Washington and Tehran dig in
Defense Secretary Pete Hegseth posted on X shortly after Saturday's strikes: "Iran made a poor choice. Now they pay." Central Command said the operation had been ordered by President Trump "to hold Iranian forces accountable," and that U.S. forces had for the first time deployed "one-way attack aerial drones, and one-way attack sea drones" against Iranian air-defense systems, coastal radar sites, missile and drone capabilities and small boats. Central Command put the three-round total at more than 300 sites struck.
Retired Gen. Frank McKenzie, the former commander of Central Command, said Sunday on CBS's "Face the Nation" that U.S. forces "certainly have the capability to control the Strait of Hormuz if the president chooses to follow that course of action." Compelling concessions from Tehran, McKenzie added, requires directly pressuring the regime "in a way that perhaps is existential to them," the retired general said.
Iran's parliament speaker and lead negotiator, Mohammad Bagher Ghalibaf, posted Sunday: "The era of one-sided deals is OVER. We told you: keep your word or pay the price.

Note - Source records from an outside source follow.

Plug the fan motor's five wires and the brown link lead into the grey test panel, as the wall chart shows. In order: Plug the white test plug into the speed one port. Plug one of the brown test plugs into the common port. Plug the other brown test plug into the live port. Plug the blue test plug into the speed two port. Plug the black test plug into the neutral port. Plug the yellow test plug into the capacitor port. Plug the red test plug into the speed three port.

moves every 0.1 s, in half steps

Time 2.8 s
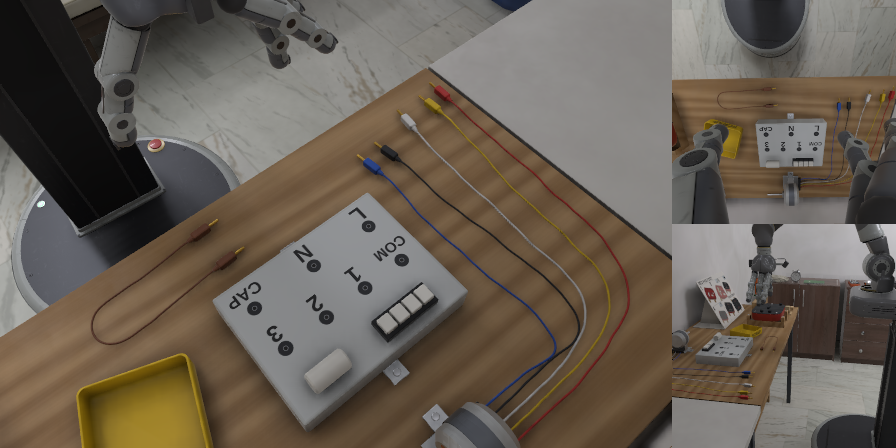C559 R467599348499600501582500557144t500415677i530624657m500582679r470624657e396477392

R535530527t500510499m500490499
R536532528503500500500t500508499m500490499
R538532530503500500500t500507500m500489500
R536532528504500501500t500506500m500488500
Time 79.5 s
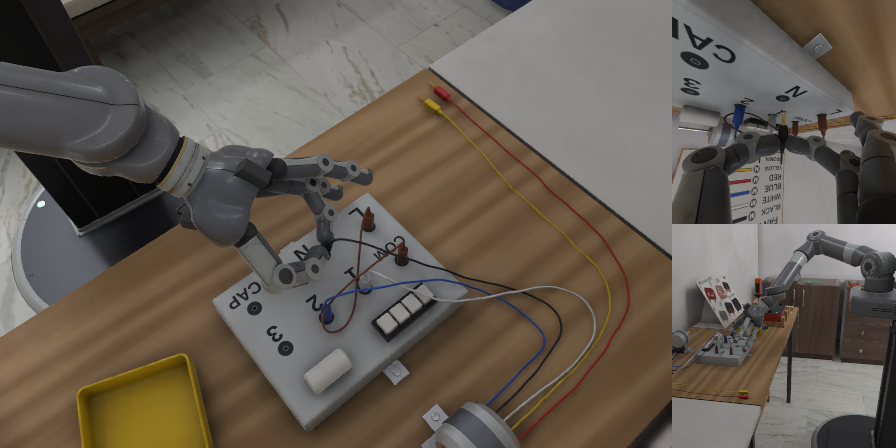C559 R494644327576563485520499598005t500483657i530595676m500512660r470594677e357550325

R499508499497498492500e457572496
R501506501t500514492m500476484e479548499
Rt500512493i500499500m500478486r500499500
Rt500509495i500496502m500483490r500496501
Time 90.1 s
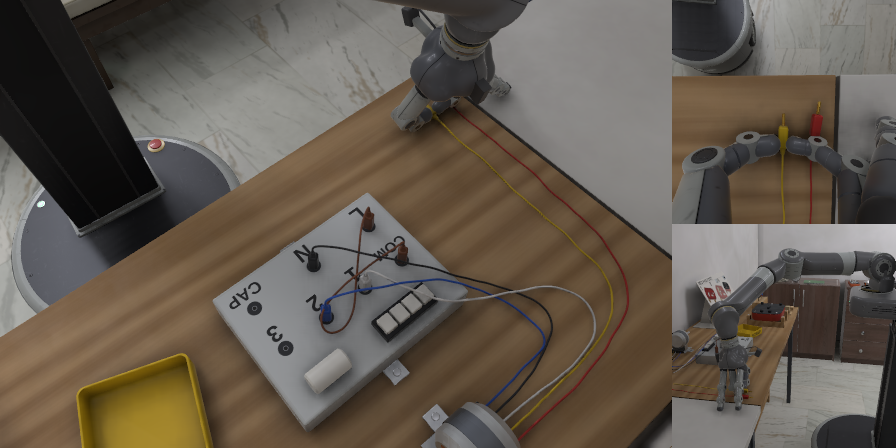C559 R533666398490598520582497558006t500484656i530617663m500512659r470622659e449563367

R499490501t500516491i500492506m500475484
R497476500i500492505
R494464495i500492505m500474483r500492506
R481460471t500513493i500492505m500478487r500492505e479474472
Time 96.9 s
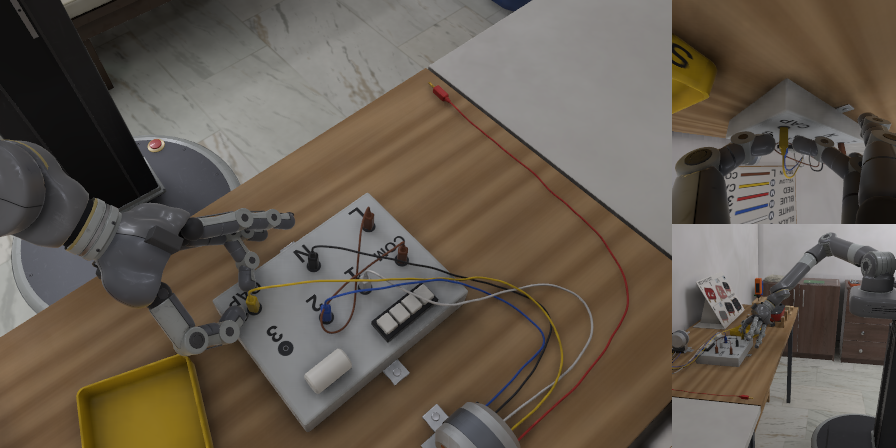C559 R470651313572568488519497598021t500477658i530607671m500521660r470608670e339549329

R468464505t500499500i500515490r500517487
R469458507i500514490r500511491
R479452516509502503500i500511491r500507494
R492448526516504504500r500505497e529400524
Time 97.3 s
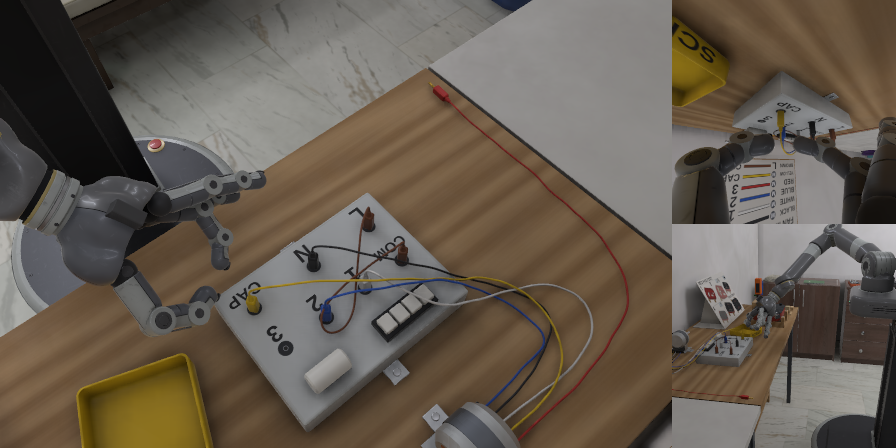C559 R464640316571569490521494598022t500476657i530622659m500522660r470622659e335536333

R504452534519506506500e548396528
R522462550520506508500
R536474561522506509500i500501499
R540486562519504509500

Reality is knocking," alongside an image of Article 5 of the June memorandum of understanding on Hormuz traffic. Mohsen Rezaee, an adviser to Iran's supreme leader, told the semi-official ISNA news agency the waterway was "more important than dozens of atomic bombs, and the Islamic Republic of Iran will protect it," a formulation Iranian officials have repeated since Saturday.
Congress balks
Democrats returning from a two-week recess questioned the legality of the new campaign. "Congress voted against more war with Iran," Sen. Tim Kaine, D-Va., told Fox News Digital, referring to a non-binding resolution passed before the break. "The U.S. should not be launching new strikes without congressional authorization and restarting a war that has raised gas prices, killed Americans, and hurt the economy. The U.S. and Iran must return to a ceasefire." Senate Majority Leader John Thune, R-S.D., will manage a narrower majority this week after the death of Sen. Lindsey Graham of South Carolina, and Democrats are expected to force fresh war-powers votes as the chamber takes up the National Defense Authorization Act.
The two-month diplomatic window Washington and Tehran set in June is scheduled to reach its halfway point this week.